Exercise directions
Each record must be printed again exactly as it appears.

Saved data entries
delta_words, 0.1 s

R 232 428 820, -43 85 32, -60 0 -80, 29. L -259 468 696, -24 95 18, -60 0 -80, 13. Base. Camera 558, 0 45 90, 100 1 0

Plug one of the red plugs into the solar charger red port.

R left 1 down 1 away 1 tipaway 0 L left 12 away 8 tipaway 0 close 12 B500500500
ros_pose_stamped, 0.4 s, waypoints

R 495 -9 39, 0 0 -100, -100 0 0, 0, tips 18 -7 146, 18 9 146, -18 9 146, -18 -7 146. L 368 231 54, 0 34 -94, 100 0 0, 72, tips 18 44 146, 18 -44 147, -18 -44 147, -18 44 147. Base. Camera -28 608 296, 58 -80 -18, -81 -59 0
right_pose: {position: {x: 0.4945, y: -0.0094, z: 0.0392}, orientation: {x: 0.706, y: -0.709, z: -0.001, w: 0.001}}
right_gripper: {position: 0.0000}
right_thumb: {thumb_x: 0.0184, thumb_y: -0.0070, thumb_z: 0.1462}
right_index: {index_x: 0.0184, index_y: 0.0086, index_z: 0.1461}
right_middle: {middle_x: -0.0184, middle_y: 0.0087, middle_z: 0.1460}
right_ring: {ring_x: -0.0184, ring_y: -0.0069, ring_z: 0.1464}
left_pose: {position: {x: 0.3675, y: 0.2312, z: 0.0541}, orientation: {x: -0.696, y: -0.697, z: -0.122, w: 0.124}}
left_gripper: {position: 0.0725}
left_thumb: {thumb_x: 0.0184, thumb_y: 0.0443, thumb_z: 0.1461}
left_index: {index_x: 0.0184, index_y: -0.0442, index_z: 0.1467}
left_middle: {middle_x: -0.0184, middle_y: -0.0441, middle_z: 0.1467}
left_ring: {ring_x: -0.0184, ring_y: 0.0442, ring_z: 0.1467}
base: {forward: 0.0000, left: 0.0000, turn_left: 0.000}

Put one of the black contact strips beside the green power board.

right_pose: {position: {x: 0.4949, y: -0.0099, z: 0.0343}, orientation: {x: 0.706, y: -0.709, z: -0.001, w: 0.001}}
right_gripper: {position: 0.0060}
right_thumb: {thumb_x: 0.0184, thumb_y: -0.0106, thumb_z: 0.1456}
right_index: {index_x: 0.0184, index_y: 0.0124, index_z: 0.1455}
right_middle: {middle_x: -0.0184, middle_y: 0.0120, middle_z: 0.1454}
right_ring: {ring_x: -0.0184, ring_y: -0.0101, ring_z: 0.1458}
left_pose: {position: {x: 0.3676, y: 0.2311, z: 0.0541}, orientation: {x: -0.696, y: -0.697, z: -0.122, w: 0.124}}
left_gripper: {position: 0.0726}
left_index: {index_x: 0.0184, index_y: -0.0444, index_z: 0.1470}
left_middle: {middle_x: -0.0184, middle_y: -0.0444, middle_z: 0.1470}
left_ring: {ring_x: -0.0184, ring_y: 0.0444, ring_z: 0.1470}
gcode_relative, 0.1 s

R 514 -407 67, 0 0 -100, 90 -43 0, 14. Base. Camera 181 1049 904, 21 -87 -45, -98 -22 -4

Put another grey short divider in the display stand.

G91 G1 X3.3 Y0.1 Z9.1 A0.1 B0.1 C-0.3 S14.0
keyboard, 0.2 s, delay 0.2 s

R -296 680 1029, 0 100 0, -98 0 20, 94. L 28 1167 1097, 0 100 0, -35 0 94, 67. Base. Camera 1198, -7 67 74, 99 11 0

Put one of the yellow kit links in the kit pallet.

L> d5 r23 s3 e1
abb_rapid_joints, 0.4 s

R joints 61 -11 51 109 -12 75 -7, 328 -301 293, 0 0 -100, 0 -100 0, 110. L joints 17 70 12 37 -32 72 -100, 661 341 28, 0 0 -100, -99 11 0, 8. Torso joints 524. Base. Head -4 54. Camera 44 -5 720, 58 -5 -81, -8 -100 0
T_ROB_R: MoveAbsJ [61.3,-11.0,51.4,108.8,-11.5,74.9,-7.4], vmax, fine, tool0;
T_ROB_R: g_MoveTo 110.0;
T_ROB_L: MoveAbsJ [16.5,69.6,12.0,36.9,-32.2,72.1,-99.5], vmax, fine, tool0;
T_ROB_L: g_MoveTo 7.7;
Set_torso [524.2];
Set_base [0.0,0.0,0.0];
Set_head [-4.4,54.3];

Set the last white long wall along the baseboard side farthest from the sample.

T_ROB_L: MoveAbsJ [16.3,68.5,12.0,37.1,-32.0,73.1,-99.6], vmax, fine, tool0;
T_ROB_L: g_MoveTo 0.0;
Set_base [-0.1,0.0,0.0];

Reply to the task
delta_words, 0.1 s

R 232 428 820, -43 85 32, -60 0 -80, 29. L -259 468 696, -24 95 18, -60 0 -80, 13. Base. Camera 558, 0 45 90, 100 1 0

Plug one of the red plugs into the solar charger red port.

R left 1 down 1 away 1 tipaway 0 L left 12 away 8 tipaway 0 close 12 B500500500
ros_pose_stamped, 0.4 s, waypoints

R 495 -9 39, 0 0 -100, -100 0 0, 0, tips 18 -7 146, 18 9 146, -18 9 146, -18 -7 146. L 368 231 54, 0 34 -94, 100 0 0, 72, tips 18 44 146, 18 -44 147, -18 -44 147, -18 44 147. Base. Camera -28 608 296, 58 -80 -18, -81 -59 0
right_pose: {position: {x: 0.4945, y: -0.0094, z: 0.0392}, orientation: {x: 0.706, y: -0.709, z: -0.001, w: 0.001}}
right_gripper: {position: 0.0000}
right_thumb: {thumb_x: 0.0184, thumb_y: -0.0070, thumb_z: 0.1462}
right_index: {index_x: 0.0184, index_y: 0.0086, index_z: 0.1461}
right_middle: {middle_x: -0.0184, middle_y: 0.0087, middle_z: 0.1460}
right_ring: {ring_x: -0.0184, ring_y: -0.0069, ring_z: 0.1464}
left_pose: {position: {x: 0.3675, y: 0.2312, z: 0.0541}, orientation: {x: -0.696, y: -0.697, z: -0.122, w: 0.124}}
left_gripper: {position: 0.0725}
left_thumb: {thumb_x: 0.0184, thumb_y: 0.0443, thumb_z: 0.1461}
left_index: {index_x: 0.0184, index_y: -0.0442, index_z: 0.1467}
left_middle: {middle_x: -0.0184, middle_y: -0.0441, middle_z: 0.1467}
left_ring: {ring_x: -0.0184, ring_y: 0.0442, ring_z: 0.1467}
base: {forward: 0.0000, left: 0.0000, turn_left: 0.000}

Put one of the black contact strips beside the green power board.

right_pose: {position: {x: 0.4949, y: -0.0099, z: 0.0343}, orientation: {x: 0.706, y: -0.709, z: -0.001, w: 0.001}}
right_gripper: {position: 0.0060}
right_thumb: {thumb_x: 0.0184, thumb_y: -0.0106, thumb_z: 0.1456}
right_index: {index_x: 0.0184, index_y: 0.0124, index_z: 0.1455}
right_middle: {middle_x: -0.0184, middle_y: 0.0120, middle_z: 0.1454}
right_ring: {ring_x: -0.0184, ring_y: -0.0101, ring_z: 0.1458}
left_pose: {position: {x: 0.3676, y: 0.2311, z: 0.0541}, orientation: {x: -0.696, y: -0.697, z: -0.122, w: 0.124}}
left_gripper: {position: 0.0726}
left_index: {index_x: 0.0184, index_y: -0.0444, index_z: 0.1470}
left_middle: {middle_x: -0.0184, middle_y: -0.0444, middle_z: 0.1470}
left_ring: {ring_x: -0.0184, ring_y: 0.0444, ring_z: 0.1470}
gcode_relative, 0.1 s

R 514 -407 67, 0 0 -100, 90 -43 0, 14. Base. Camera 181 1049 904, 21 -87 -45, -98 -22 -4

Put another grey short divider in the display stand.

G91 G1 X3.3 Y0.1 Z9.1 A0.1 B0.1 C-0.3 S14.0
keyboard, 0.2 s, delay 0.2 s

R -296 680 1029, 0 100 0, -98 0 20, 94. L 28 1167 1097, 0 100 0, -35 0 94, 67. Base. Camera 1198, -7 67 74, 99 11 0

Put one of the yellow kit links in the kit pallet.

L> d5 r23 s3 e1
abb_rapid_joints, 0.4 s

R joints 61 -11 51 109 -12 75 -7, 328 -301 293, 0 0 -100, 0 -100 0, 110. L joints 17 70 12 37 -32 72 -100, 661 341 28, 0 0 -100, -99 11 0, 8. Torso joints 524. Base. Head -4 54. Camera 44 -5 720, 58 -5 -81, -8 -100 0
T_ROB_R: MoveAbsJ [61.3,-11.0,51.4,108.8,-11.5,74.9,-7.4], vmax, fine, tool0;
T_ROB_R: g_MoveTo 110.0;
T_ROB_L: MoveAbsJ [16.5,69.6,12.0,36.9,-32.2,72.1,-99.5], vmax, fine, tool0;
T_ROB_L: g_MoveTo 7.7;
Set_torso [524.2];
Set_base [0.0,0.0,0.0];
Set_head [-4.4,54.3];

Set the last white long wall along the baseboard side farthest from the sample.

T_ROB_L: MoveAbsJ [16.3,68.5,12.0,37.1,-32.0,73.1,-99.6], vmax, fine, tool0;
T_ROB_L: g_MoveTo 0.0;
Set_base [-0.1,0.0,0.0];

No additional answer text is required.